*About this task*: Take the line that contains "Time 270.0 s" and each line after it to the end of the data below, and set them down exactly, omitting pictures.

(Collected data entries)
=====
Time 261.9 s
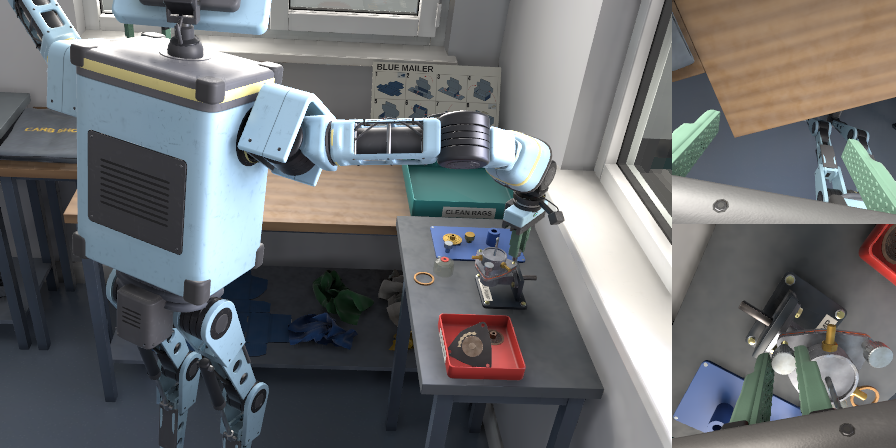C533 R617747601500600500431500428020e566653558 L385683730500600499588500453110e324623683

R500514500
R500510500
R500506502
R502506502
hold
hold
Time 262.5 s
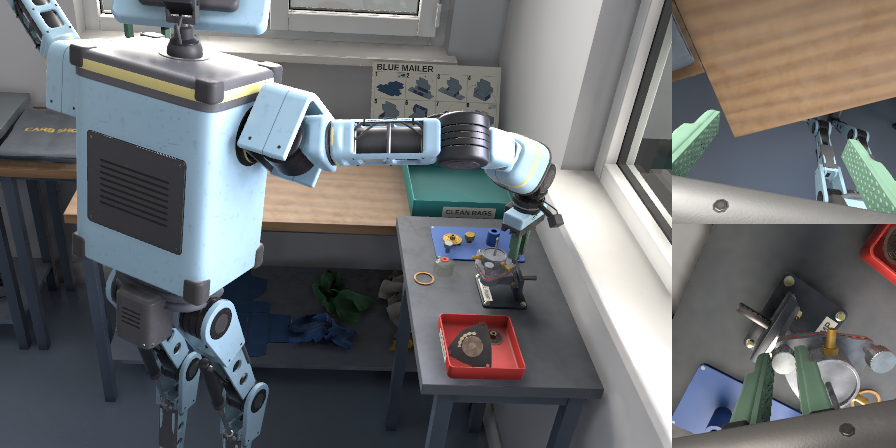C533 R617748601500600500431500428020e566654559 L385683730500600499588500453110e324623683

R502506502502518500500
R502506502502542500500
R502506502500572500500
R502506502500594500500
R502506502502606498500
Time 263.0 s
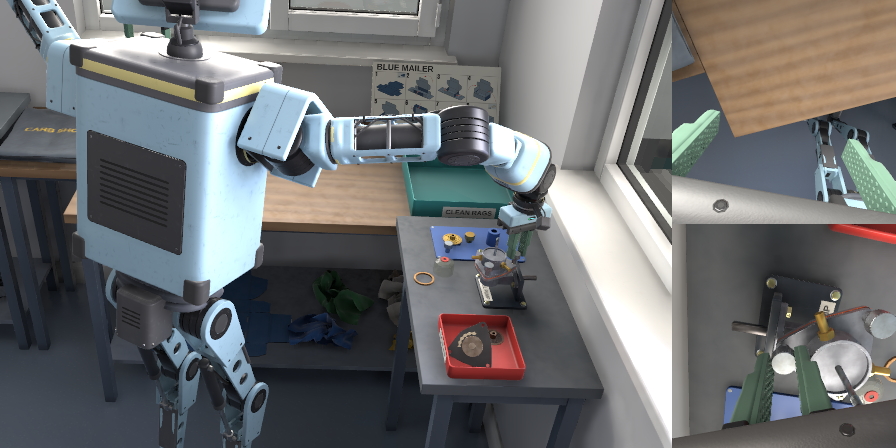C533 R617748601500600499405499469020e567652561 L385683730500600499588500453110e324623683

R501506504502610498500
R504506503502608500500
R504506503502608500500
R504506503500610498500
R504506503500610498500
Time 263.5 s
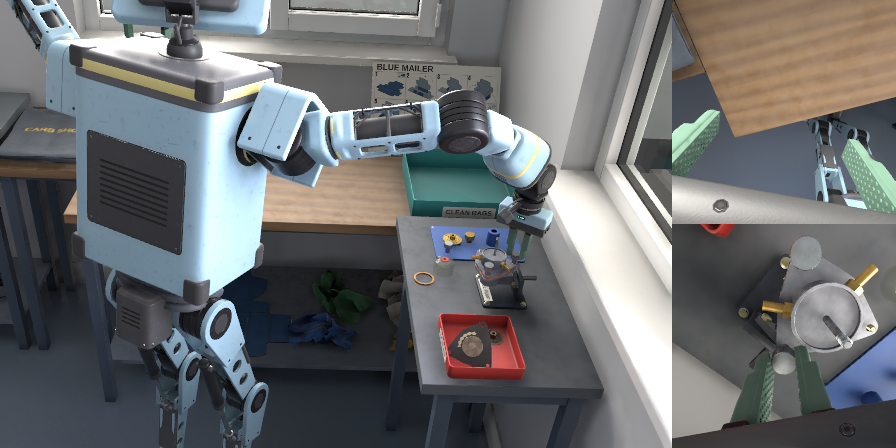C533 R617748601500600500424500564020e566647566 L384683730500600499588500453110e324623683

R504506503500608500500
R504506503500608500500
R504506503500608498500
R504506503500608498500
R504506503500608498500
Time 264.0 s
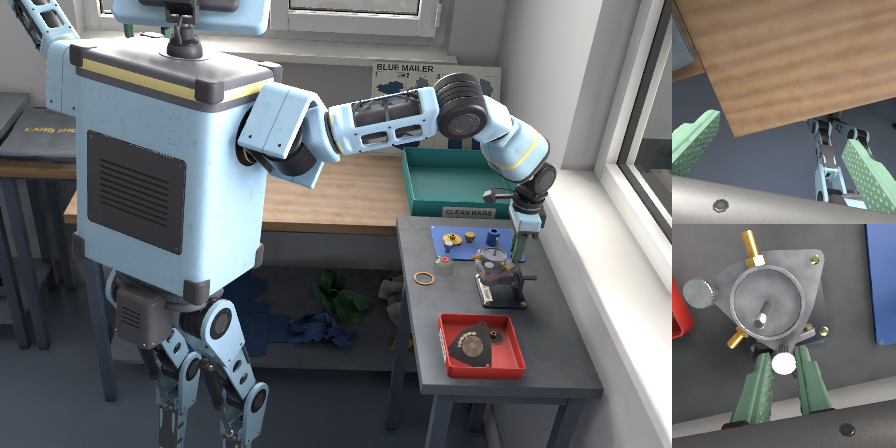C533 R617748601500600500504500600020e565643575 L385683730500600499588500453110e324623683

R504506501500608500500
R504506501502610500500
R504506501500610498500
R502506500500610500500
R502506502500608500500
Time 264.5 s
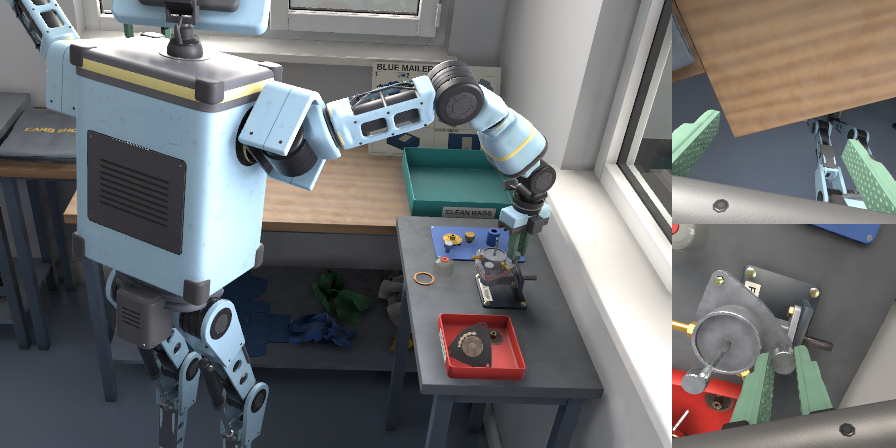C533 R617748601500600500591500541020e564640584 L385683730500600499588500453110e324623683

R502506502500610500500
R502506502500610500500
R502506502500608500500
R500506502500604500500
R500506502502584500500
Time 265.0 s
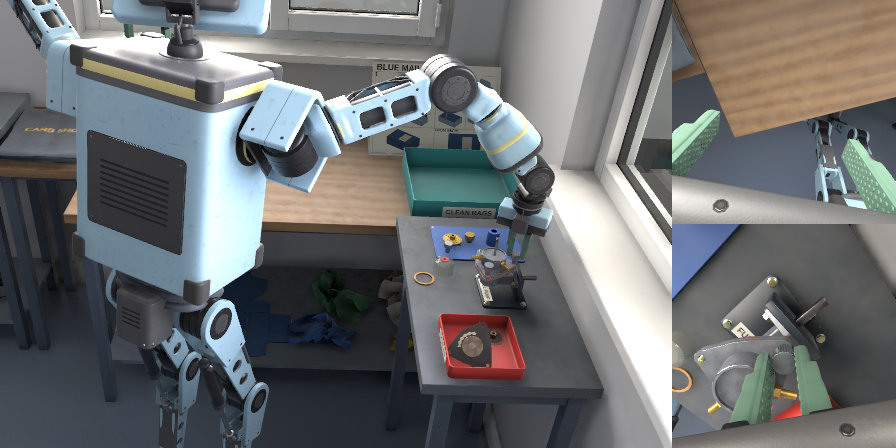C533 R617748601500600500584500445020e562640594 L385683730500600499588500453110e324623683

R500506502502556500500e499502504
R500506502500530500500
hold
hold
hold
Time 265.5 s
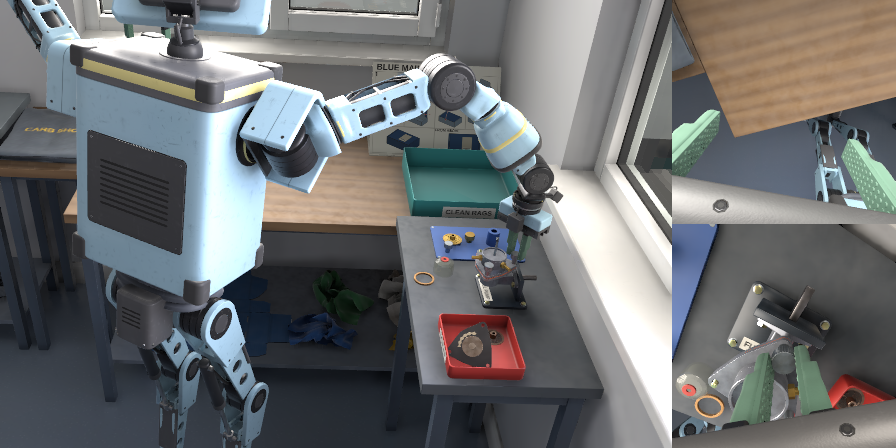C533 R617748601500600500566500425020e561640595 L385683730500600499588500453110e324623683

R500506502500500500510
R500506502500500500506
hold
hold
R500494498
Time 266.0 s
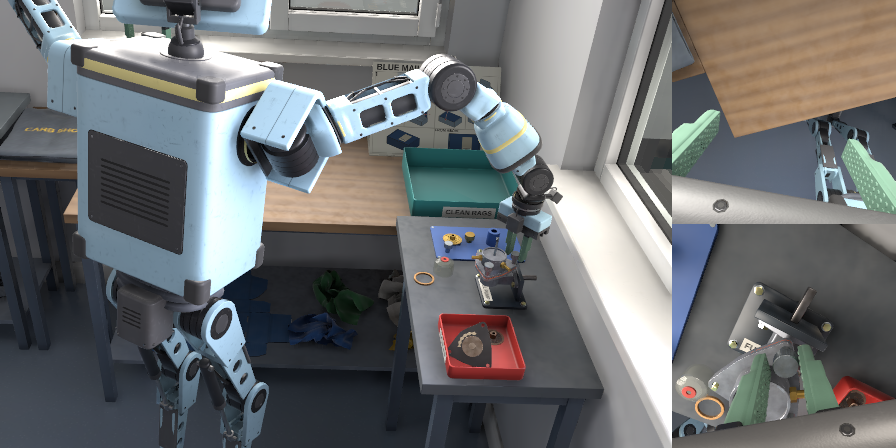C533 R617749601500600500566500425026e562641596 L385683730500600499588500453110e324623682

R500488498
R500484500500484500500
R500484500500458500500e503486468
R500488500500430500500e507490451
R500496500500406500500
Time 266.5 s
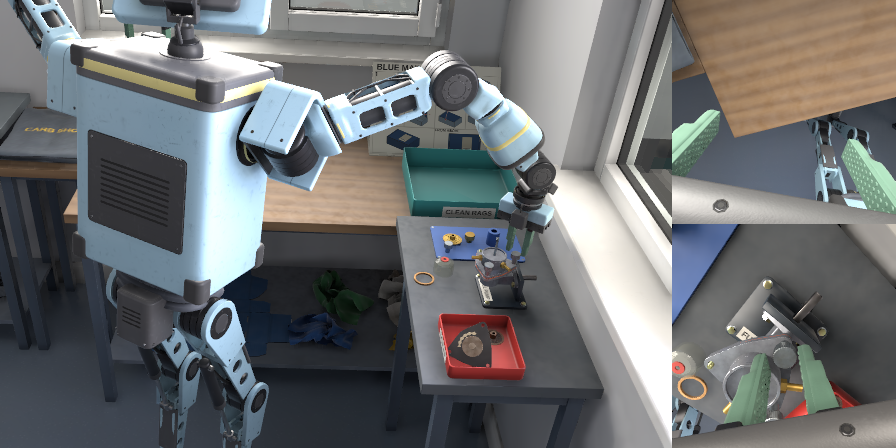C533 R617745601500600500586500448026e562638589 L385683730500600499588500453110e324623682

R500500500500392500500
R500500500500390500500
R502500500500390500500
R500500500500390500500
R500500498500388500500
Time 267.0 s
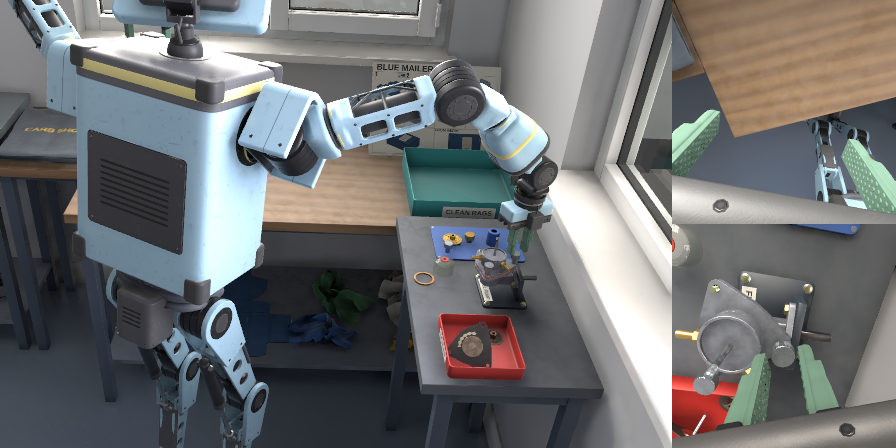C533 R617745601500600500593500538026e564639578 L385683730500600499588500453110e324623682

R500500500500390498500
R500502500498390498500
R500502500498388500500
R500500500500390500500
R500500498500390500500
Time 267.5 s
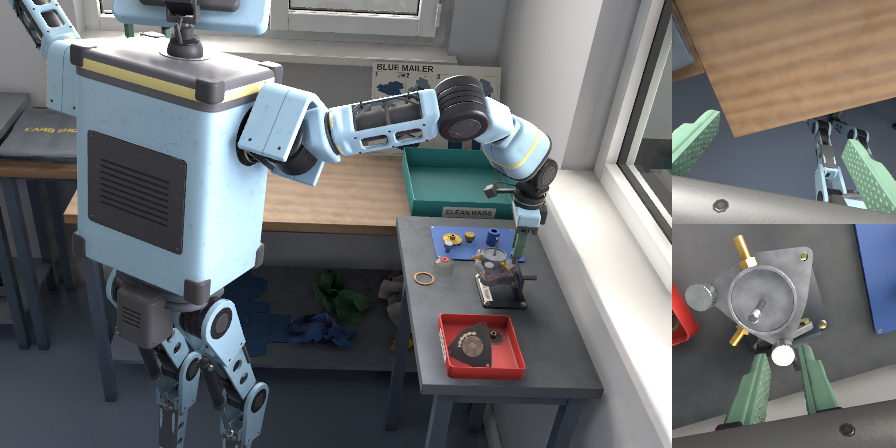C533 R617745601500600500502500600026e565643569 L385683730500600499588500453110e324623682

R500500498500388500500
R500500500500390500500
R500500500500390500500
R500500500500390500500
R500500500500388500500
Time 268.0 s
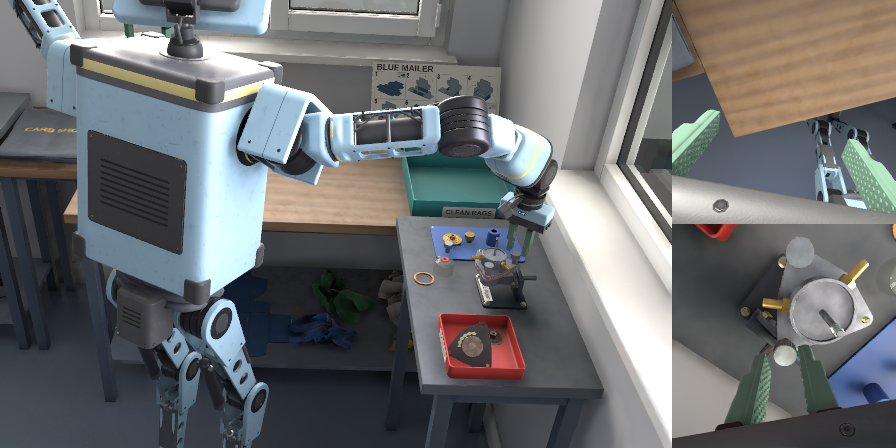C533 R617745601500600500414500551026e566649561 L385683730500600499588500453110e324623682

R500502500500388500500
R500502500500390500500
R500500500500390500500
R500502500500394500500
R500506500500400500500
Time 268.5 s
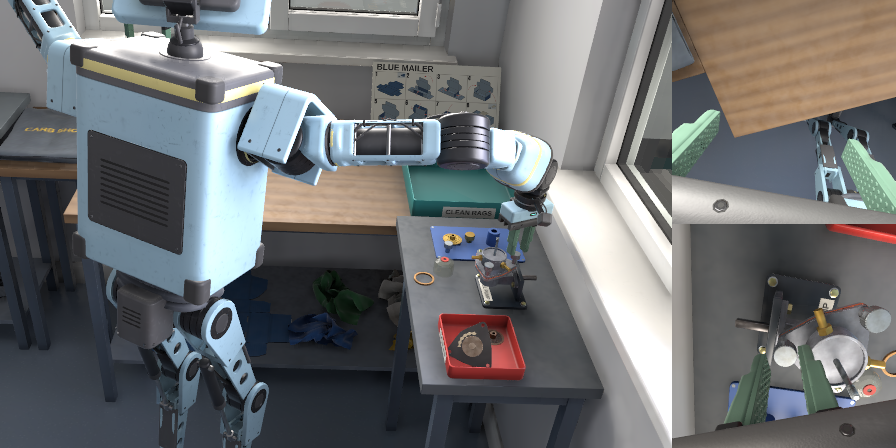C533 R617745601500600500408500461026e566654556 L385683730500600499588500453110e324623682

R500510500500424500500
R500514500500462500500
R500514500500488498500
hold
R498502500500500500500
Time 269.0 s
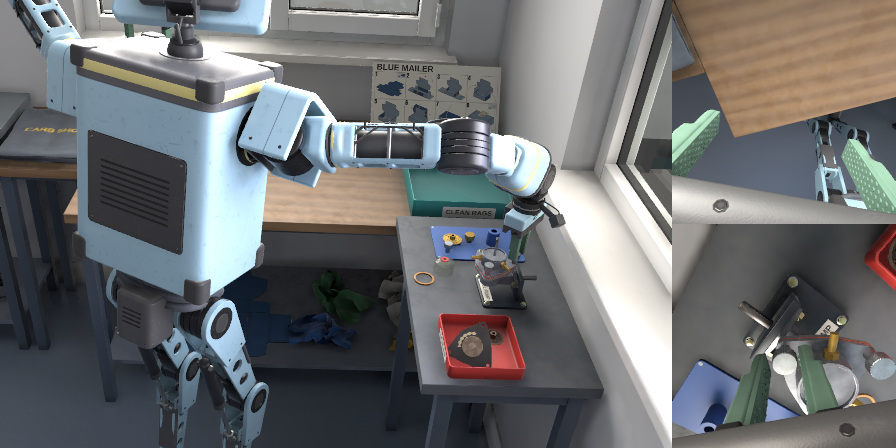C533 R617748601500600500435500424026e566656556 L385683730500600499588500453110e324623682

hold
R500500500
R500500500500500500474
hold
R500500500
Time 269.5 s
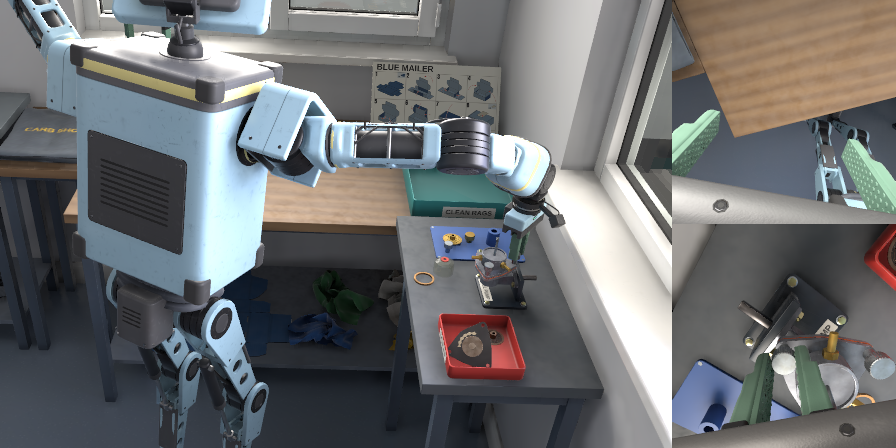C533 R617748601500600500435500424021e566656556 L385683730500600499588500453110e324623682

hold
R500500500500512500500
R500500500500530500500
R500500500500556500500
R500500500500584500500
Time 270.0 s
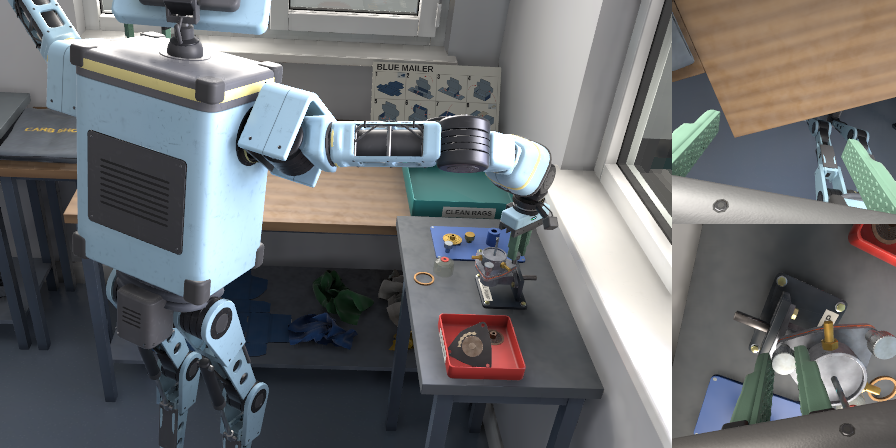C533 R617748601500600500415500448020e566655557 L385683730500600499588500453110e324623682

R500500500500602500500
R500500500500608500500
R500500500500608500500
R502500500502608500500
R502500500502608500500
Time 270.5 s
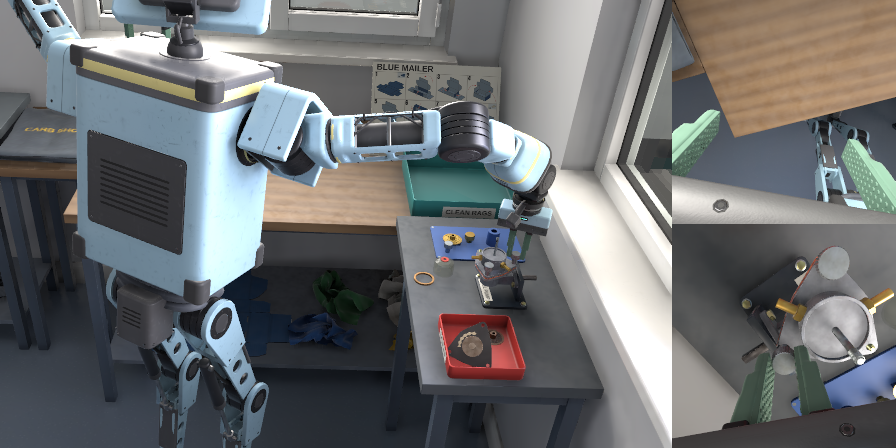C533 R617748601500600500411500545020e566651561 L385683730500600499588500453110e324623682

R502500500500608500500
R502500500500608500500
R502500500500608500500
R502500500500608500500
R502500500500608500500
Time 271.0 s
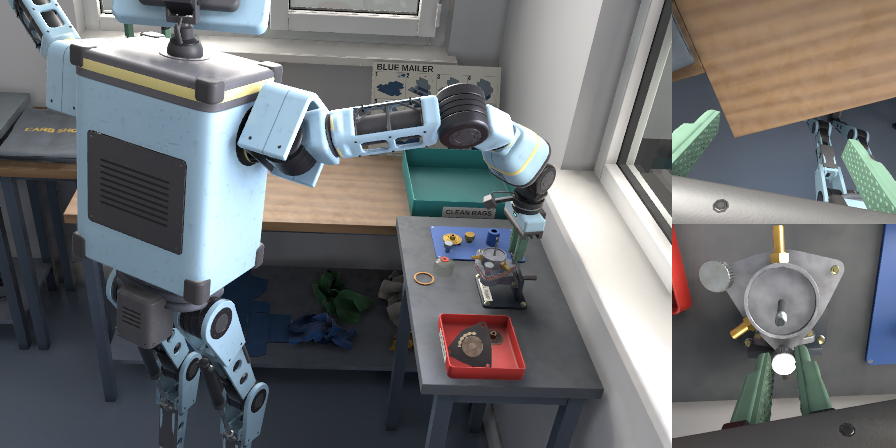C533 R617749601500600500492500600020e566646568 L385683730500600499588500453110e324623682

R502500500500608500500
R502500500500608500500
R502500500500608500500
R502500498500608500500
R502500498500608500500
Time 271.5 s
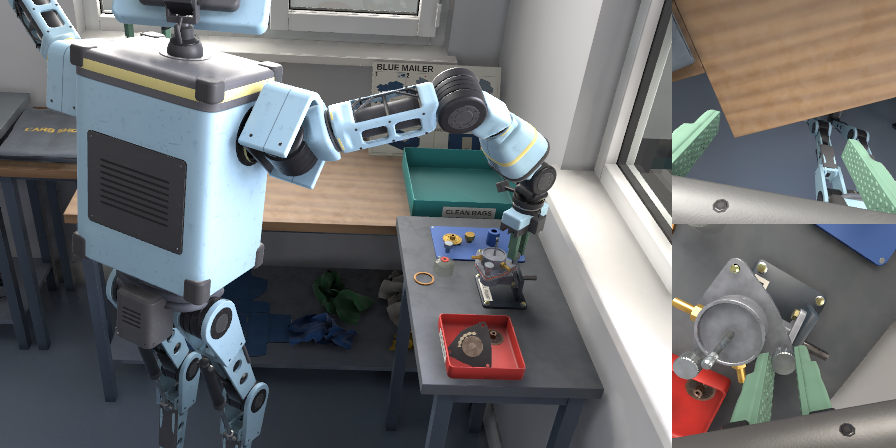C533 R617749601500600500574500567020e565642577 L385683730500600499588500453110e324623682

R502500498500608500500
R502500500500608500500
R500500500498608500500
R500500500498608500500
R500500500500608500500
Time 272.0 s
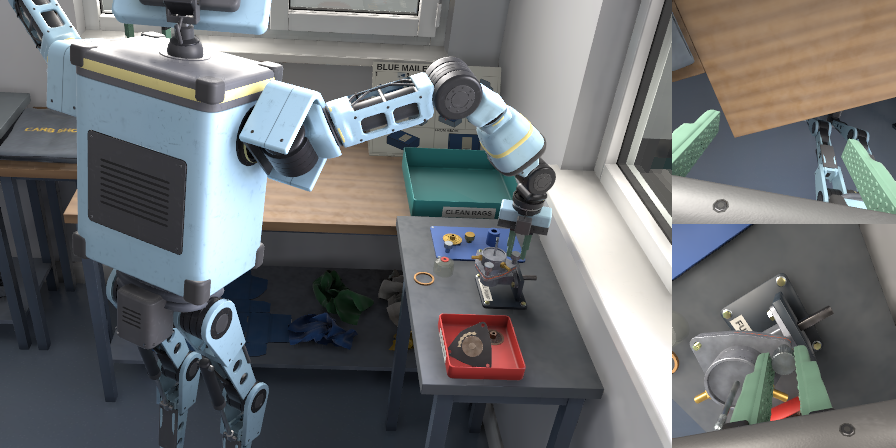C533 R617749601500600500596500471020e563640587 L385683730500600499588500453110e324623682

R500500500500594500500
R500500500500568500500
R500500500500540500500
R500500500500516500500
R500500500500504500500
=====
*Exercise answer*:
Time 270.0 s
C533 R617748601500600500415500448020e566655557 L385683730500600499588500453110e324623682

R500500500500602500500
R500500500500608500500
R500500500500608500500
R502500500502608500500
R502500500502608500500
Time 270.5 s
C533 R617748601500600500411500545020e566651561 L385683730500600499588500453110e324623682

R502500500500608500500
R502500500500608500500
R502500500500608500500
R502500500500608500500
R502500500500608500500
Time 271.0 s
C533 R617749601500600500492500600020e566646568 L385683730500600499588500453110e324623682

R502500500500608500500
R502500500500608500500
R502500500500608500500
R502500498500608500500
R502500498500608500500
Time 271.5 s
C533 R617749601500600500574500567020e565642577 L385683730500600499588500453110e324623682

R502500498500608500500
R502500500500608500500
R500500500498608500500
R500500500498608500500
R500500500500608500500
Time 272.0 s
C533 R617749601500600500596500471020e563640587 L385683730500600499588500453110e324623682

R500500500500594500500
R500500500500568500500
R500500500500540500500
R500500500500516500500
R500500500500504500500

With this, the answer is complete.